Tuesday, December 04, 2007





Time Travel: Fact or Fiction? (in which I attempt to refute Stephen Hawking's silly notion that time travel is impossible because we're not chatting it up with our future selves)

Tonnies continues: "Other physicists are at work refuting the paradox of going back in time and killing your parents before you are born. If they're right, a time traveler from the future could interact with others, including his or her past self, so long as no action was taken that would endanger the traveler's own continued existence. It's difficult to visualize how this might work, although the idea makes logical sense. Maybe the best analogy would be a physical system that relies on a principle of least action, such as a ball rolling inexorably downhill."

He further notes: "The fascinating upshot of this is that there's a chance we're indeed being visited by advanced beings from our own future, but their interactions with us would be necessarily limited lest they doom themselves to nonexistence."

Tonnies also wonders if the many UFO sightings that have been reported for decades may not be due to the actions of aliens from the other side of the galaxy, but the result of time-traveling humans masquerading as ET to keep secret their real point of origin.

"If time travel is possible," says Tonnies, "the behavior of UFOs may be at least partially explained: formal contact with us would result in a causality violation of some sort, so they must remain content with maintaining their presence behind a curtain of subterfuge."

7 comments:

Anonymous said...

Sure would like to see a public debate between Hawking and David Deutsch on these issues.
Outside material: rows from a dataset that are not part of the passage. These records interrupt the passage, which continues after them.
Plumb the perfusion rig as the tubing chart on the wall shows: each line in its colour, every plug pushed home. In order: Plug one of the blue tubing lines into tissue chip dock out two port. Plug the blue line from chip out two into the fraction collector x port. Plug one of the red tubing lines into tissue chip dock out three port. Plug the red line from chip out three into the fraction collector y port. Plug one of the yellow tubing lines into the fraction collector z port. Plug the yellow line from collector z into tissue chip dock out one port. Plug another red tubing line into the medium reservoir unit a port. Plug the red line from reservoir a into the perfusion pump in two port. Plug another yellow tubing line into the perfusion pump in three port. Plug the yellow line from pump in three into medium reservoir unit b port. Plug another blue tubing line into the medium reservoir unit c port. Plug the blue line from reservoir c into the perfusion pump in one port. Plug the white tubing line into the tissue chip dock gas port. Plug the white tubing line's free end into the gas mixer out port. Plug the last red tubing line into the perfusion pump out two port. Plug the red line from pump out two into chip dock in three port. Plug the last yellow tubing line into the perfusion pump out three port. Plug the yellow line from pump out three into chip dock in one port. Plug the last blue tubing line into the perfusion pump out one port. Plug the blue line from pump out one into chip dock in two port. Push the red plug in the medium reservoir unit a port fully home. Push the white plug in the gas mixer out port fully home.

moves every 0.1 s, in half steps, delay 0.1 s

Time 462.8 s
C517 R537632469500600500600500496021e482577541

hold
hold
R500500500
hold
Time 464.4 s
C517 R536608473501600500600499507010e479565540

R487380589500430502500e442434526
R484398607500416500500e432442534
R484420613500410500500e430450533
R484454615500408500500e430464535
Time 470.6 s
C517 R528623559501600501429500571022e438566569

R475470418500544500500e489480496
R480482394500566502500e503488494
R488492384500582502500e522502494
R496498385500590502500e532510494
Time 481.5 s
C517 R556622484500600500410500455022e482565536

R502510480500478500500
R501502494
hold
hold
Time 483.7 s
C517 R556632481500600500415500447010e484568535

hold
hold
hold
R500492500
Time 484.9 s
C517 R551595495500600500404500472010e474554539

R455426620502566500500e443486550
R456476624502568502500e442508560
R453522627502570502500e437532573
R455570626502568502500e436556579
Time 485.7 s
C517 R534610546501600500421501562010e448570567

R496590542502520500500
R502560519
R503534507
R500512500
Deutsch has recently mathematically established that there would be no violation of Einstein's theory of relativity in terms of Deutsch's current findings regarding the "many worlds (actually universes)" hypotheses first brought to public attention nearly 50 years ago.

Deutsch posits that certain aspects of quantum mechanics require what is called the "multiverse" theory to be true, mathematically speaking, and that this fact, in turn, does NOT rule out a form of time travel into the past or possibly future, as long as you can "travel" via alternate, parallel universes. This would rule out the "killed your grandfather" paradox.

Now, just how this theory might be able to be put into actual practice, or "parallel universe" "time travel" is, for now, wholly unknown. But Deutsch's research and peer-reviewed scientific findings have so far stood up to scrutiny within the quantum physics, mechanics, and computation communities at large.

I can cite sources, if people here are interested, but just google Deutsch along with some of the terms above, and you'll find the same info. Wish I understood the math better, however.

Mac said...

I'm a Deutsch fan. I think Hawking is oh-so-wrong. Then again, we're dealing with the same guy who ruled out the possibility that some UFOs could be ET visitors because they haven't handed landed to speak with us.

Anonymous said...

The only way I see time travel possible is from one conduit to another. IOW, you could only travel back to the time when time travel was made possible, and that hasn't happened yet. I can't see any other way of realistically travelling through time. Otherwise, how could one possibly pinpoint any specific time frame to travel back to?

Anonymous said...

Interesting points, bsti. Wish I even knew how to begin to think about the answers to those kinds of questions.

Hawking's supposition, Mac, about why, if time travel is possible, were being not indunated with future touristas reminds me of the assumptions and neglect of psycho-social factors and effect on humans from such obvious forms of supposed contact if they were to occur, and are very similar in mode of thought and specious arguments for the "Fermi paradox."

Amusingly, Hawking once placed a small wager on whether Black Holes emitted any radiation or not (Hawking, the original expert, other than Wheeler and Einstein, said no, they couldn't) with a colleague, who said he thought they could and had to emit radiation or energy of some form.

Hawking lost the bet when new research showed black body radiation was in fact real, although whatever got sucked into a black hole for the most part stayed inside, and that whatever radiation was emitted was composed of completely disintegrated elements of energy and matter, and converted into mainly X-ray and related emissions in the form of a long stream, or spindle formation from the center of the black hole, vertical to the horizontal plane, or event horizon.

Aren't cosmological physi(cs/cists) fun? Hehe!

Dustin said...

Well said Mac. It would certainly make sense from a subterfuge angle, however, I think that it would likely rule out "abductions" for the very same reasons.

Certainly one to think about.

richelle said...

Lord I love time travel. I have my own very logical, simple (simple-MINDED, perhaps) theory on time travel. I want to put it out there and have smart guys try to tear it down and end up crying.

Anonymous said...

Any one know where the math's at? Sides, wouldn't the time travel automatically change the past w/extra entropy and diseases? Did anyone ever prove time as a dimension?